●お悩み

うちの子どもは、一人っ子です。
祖父母やママ友など周りから、「一人っ子は甘やかされて育つから、自己中心的でわがままになる」という話をよく聞かされ、とても悩んでいます。


一人っ子を育てるには、どんなことに気を付ければいいのでしょうか。



●“一人っ子”のイメージはよくある勘違い
 

ご相談のような悩みを持つ親は本当に多くいます。
一人っ子の親にとって、昔も今も変わらない一番の悩みごとかもしれません。
 

しかし、これは子育てや教育の世界によくある集団的勘違いの一つに過ぎません。
 

私は小学校の担任として600人以上の子どもたちを教えてきましたが、言われるように一人っ子は自己中心的でわがままだと感じたことは一度もありません。
教員間でも、そのような話題になったこともありません。
 

それに、どんな地域や職場でも、自己中心的でわがままなひとは必ず何人かいると思いますが、そういうひとは一人っ子が多いですか?
そんなことはけっしてないはずです。
 

こうした偏見が根強く残っているのは、世間では昔から一人っ子について、次のようなステレオタイプ(紋切り型)の言い方がされてきたためです。


①「きょうだいで分け合ったり、譲り合う経験がなく、全部自分のものになる。だから譲る気持ちが生まれない」

②「親にも祖父母にも甘やかされ、何でも本人の思い通りになる。だから世の中が自分を中心に回っているように思うようになる」

③「きょうだいがいないから、相手と妥協したり仲直りする機会がない。

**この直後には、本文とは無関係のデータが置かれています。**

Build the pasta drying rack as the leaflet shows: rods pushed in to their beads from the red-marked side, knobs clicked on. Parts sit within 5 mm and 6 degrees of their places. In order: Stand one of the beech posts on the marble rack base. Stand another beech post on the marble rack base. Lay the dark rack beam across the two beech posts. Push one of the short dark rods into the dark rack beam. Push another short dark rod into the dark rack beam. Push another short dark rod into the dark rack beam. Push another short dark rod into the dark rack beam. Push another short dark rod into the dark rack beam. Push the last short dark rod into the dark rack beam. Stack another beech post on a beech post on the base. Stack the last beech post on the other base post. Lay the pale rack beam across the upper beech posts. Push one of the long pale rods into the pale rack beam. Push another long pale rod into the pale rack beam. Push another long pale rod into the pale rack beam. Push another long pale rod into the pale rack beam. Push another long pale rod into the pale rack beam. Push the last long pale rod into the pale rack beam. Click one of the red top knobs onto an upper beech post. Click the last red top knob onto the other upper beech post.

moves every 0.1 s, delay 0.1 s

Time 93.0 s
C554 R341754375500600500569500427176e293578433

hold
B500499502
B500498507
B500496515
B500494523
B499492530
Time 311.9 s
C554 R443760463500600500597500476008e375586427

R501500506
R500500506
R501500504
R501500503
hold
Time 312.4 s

だから人間関係の調整力が育たない」


●思い込みからよけいにきびしく接することが問題
 

しかし、人間というのはそんな単純なものではありません。
 

例えば、②について、親や家族の愛情をたっぷり受けて育つことで、心が満たされ、かえって人のことを思いやる余裕が生じる、とも考えられます。
 

①や③についても、今は3歳くらいから保育園や幼稚園に行くことも多く、きょうだいがいなくても、人間関係の経験を積むことは、いくらでもできます。

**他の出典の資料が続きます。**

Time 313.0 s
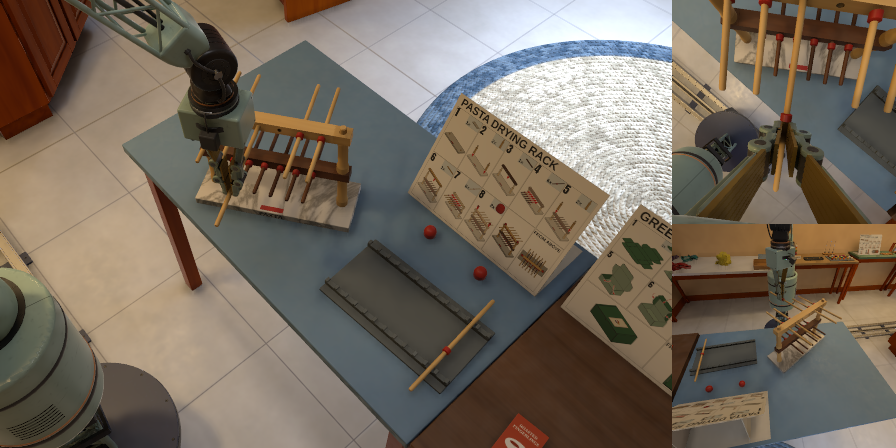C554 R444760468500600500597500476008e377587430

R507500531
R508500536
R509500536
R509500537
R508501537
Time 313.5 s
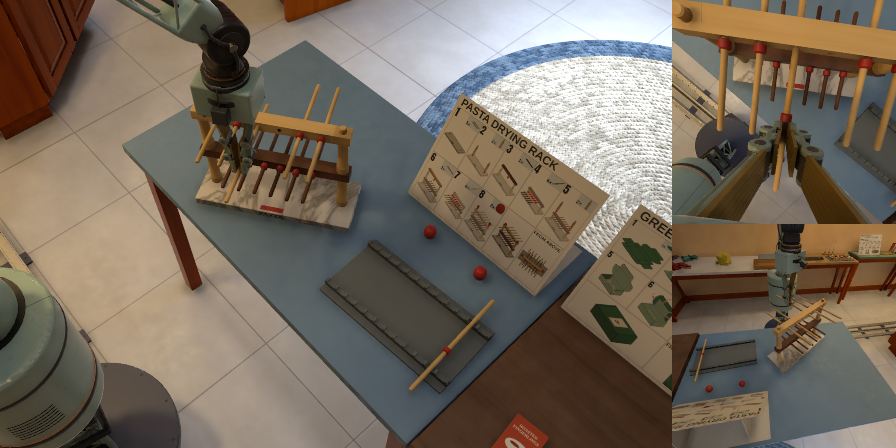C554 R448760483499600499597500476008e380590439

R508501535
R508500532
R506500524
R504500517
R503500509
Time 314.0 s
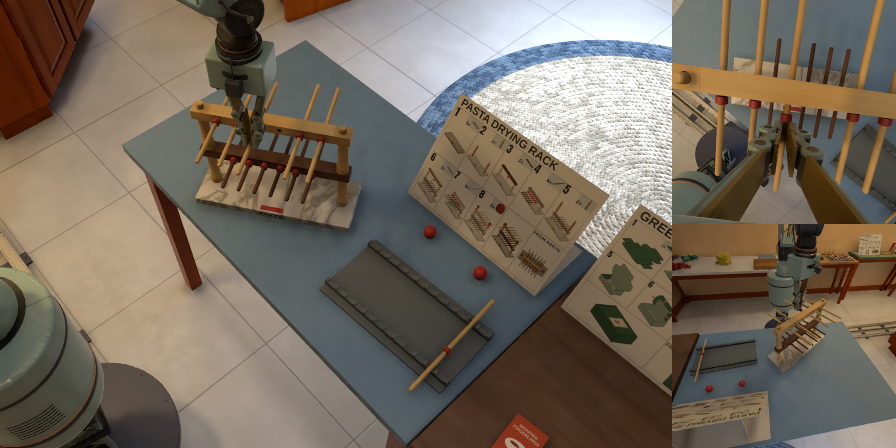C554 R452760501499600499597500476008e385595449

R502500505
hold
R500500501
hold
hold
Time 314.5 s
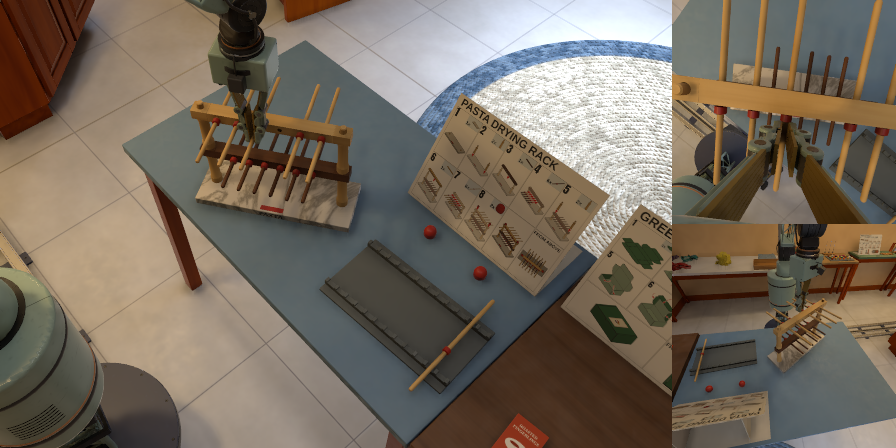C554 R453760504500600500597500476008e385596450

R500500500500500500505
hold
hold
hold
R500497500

ほかにも、親戚やママ友の子など、子ども同士が接する機会はたくさんあります。
そこで人間関係の経験を自然に積むことができるのです。


このようなわけですから「一人っ子だから……」と悩む必要はまったくありません。


それより問題なのは、「一人っ子だから、自己中心的にならないように気をつけなければ」「『一人っ子だからわがままだ』と言われないようにしなければ」という気持ちが強くなりすぎて、ちょっとしたことで「自分勝手のわがままは言わないの!」と叱る回数が増えてしまうことです。
 

親が過敏になりすぎると、普通だったら見逃して許してあげればいいようなことも叱ってしまうようになります。

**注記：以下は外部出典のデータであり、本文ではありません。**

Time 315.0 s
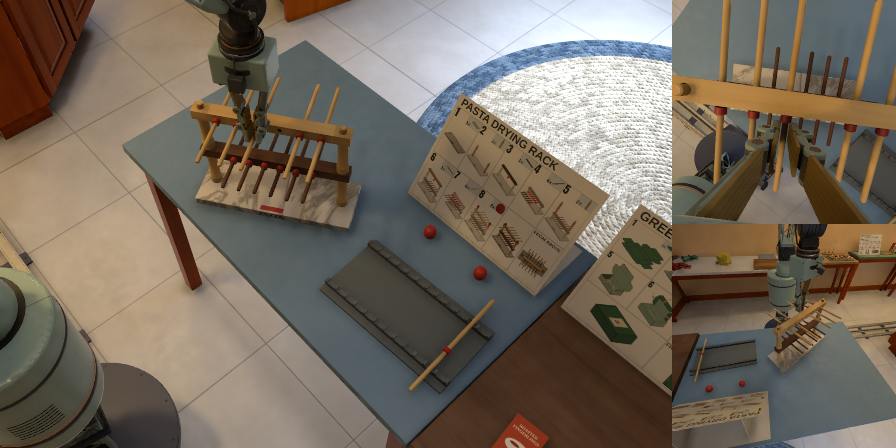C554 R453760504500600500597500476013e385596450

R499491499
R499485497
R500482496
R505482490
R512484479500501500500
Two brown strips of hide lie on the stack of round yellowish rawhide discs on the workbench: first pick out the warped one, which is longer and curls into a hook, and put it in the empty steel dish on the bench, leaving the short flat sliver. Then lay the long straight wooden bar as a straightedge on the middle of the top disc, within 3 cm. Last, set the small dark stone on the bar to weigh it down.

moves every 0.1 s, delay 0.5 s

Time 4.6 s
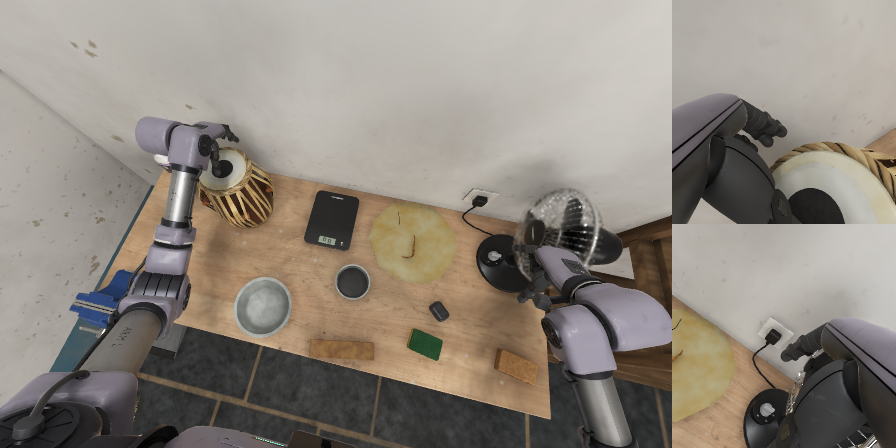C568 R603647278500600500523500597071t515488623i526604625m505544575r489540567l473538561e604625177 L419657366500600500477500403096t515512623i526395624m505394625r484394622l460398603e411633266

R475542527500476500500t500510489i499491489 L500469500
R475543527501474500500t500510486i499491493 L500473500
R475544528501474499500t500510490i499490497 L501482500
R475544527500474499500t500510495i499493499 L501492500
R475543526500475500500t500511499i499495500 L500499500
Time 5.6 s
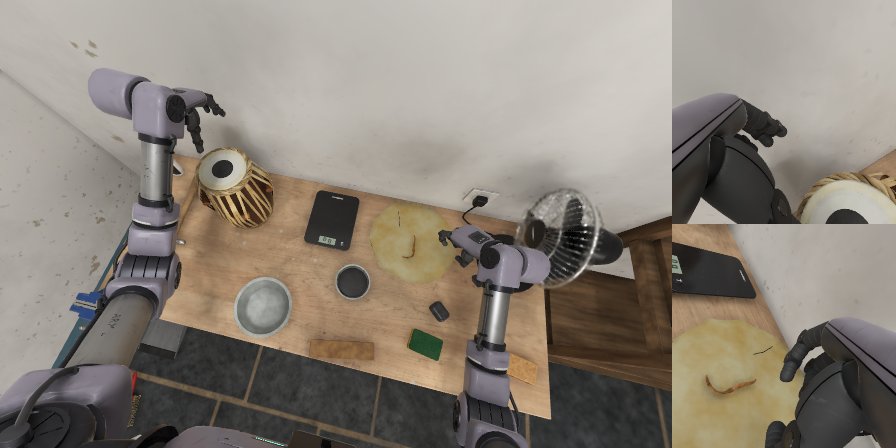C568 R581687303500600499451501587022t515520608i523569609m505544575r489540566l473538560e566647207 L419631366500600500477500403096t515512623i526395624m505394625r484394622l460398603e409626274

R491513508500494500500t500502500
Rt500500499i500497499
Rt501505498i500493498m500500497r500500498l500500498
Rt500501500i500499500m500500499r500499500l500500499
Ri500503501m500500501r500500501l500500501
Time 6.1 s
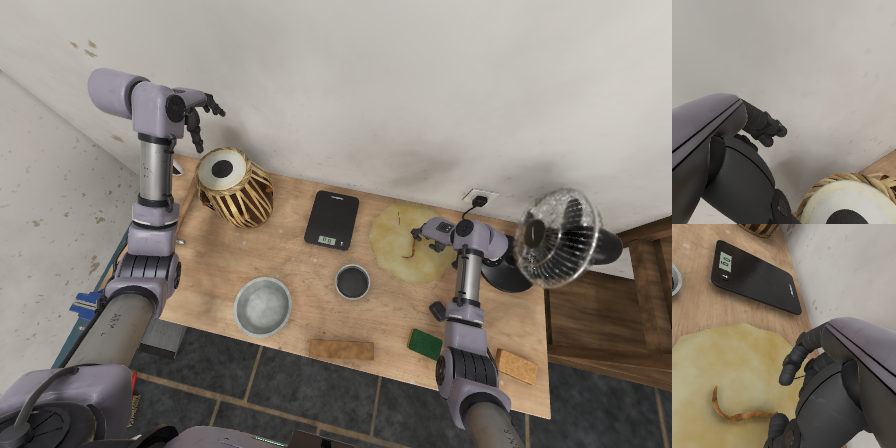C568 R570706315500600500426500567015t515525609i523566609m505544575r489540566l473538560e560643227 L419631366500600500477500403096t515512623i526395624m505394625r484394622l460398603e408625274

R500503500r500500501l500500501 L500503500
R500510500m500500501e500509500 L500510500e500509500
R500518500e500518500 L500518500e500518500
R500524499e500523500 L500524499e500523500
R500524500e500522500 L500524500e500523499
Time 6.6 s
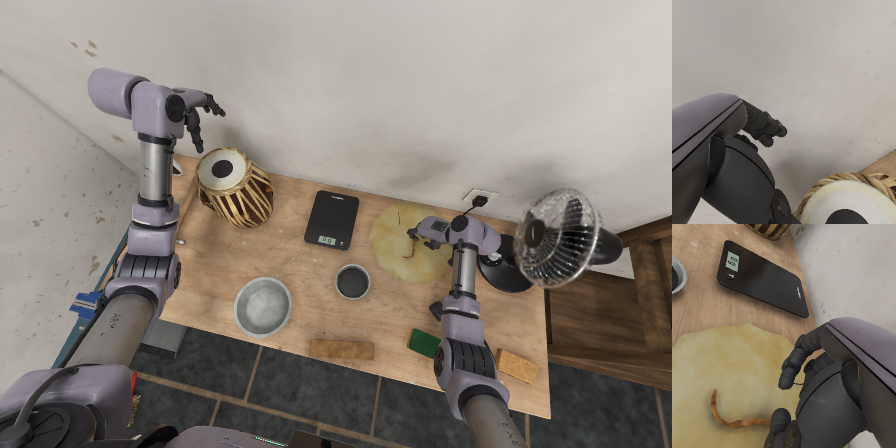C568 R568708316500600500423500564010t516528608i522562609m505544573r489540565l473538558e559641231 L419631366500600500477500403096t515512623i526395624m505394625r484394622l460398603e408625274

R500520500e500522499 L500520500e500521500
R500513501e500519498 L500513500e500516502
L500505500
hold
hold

すると子どもは、あまりに叱られる回数が多いことで、自分に自信をなくし「僕はダメな子だ」と思うようになってしまいます。
 

さらに親に対して愛情不足を感じるようになり、心が満たされなくなります。
この状態では、人のことを思いやることなどとてもできず、かえってわがままになりかねません。
これでは逆効果の最たるものです。


●不安になるような話は気楽に聞き流す

 
一人っ子を育てる親は、当然ながら子育ての初心者です。
それだけに、周りからひんぱんに「一人っ子は……」と耳にすると、聞き流すことができずに、不安だけが募ってしまい、親子ともストレスを抱える子育てに走ってしまいがちです。
でも、これからは聞き流してください。
一人っ子の子育ても、きょうだいのいる子育ても、基本は同じ。
自分が親や家族に愛されていると実感できるようにしてあげることが大事なのです。